Dyno Therapeutics, a genetic technologies company focused on applying Artificial Intelligence (AI) to advance in vivo gene delivery, has launched of two new Adeno-Associated Virus (AAV) gene delivery capsids designed for Central Nervous System (CNS) and muscle-targeted therapies. The company also revealed updated in vivo data for its previously released capsids, Dyno-yp2 for CNS delivery and Dyno-bn8 for muscle delivery, during its Scientific Symposium at the 29th Annual Meeting of the American Society of Gene and Cell Therapy.

The newly launched capsids were developed using Dyno’s AI-powered platform, which integrates advanced AI agents and foundation models with large-scale biological datasets to accelerate the development of genetic medicines. According to the company, the platform has been trained on billions of in vivo non-human primate measurements, enabling the engineering of AAV capsids with improved tissue selectivity, liver detargeting, cross-species translatability and manufacturability.

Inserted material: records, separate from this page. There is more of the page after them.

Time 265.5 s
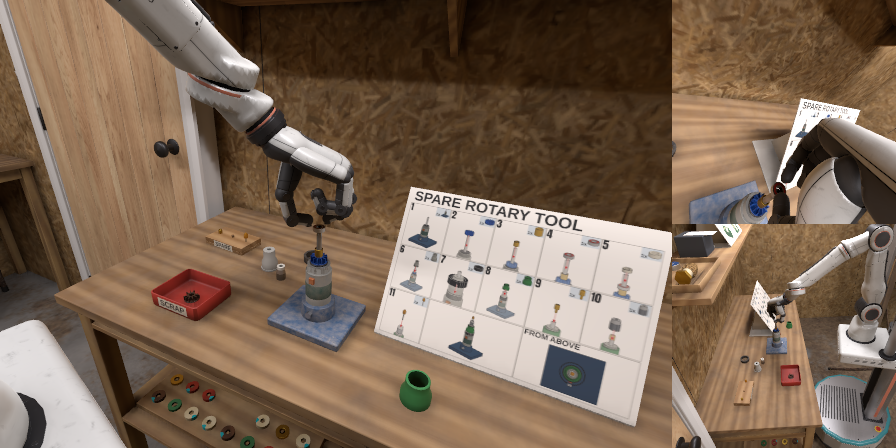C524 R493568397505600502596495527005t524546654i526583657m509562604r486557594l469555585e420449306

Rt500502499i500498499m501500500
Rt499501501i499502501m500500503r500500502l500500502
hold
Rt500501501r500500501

Efficient and selective gene delivery remains one of the major challenges in gene therapy, particularly as many therapies require high doses that can increase safety risks, raise treatment costs and restrict broader patient access. Dyno said its AI-driven approach aims to address these limitations by creating delivery vectors with improved performance and scalability.

Commenting on the development, Eric Kelsic, Chief Executive Officer and Co-Founder, Dyno Therapeutics, said, “Each newly launched capsid demonstrates the company’s ability to combine deep biological understanding with large-scale in vivo experimentation and advanced AI-based protein design. Dyno’s growing portfolio provides partners with greater flexibility and confidence in identifying suitable delivery vectors for gene therapy programmes.

Among the key launches, Dyno introduced Dyno-9zh, an AAV capsid engineered for efficient blood-brain barrier crossing and widespread CNS transduction following intravenous administration across humans, non-human primates and mice. The capsid is designed to bind to human alkaline phosphatase and showed strong cross-species performance in preclinical studies.

According to the company, Dyno-9zh demonstrated CNS transduction efficiency and liver detargeting comparable to TTM-027 in non-human primates, while delivering nearly twice the CNS transduction efficiency in mice. At a dose of 3×10¹³ vg/kg, the capsid achieved broad transduction across the brain and spinal cord in non-human primates, including transduction of up to 50 percent of neurons in the premotor cortex.

The company also reported significantly lower liver biodistribution compared to AAV9 in both non-human primates and mice, potentially reducing off-target effects and safety concerns. In addition, Dyno-9zh is compatible with existing AAV9 production processes, supporting scalable and cost-effective manufacturing.

Dyno Therapeutics said the continued expansion of its AI-engineered capsid portfolio reflects growing momentum in the use of computational biology and machine learning to improve the precision, safety and accessibility of next-generation gene therapies.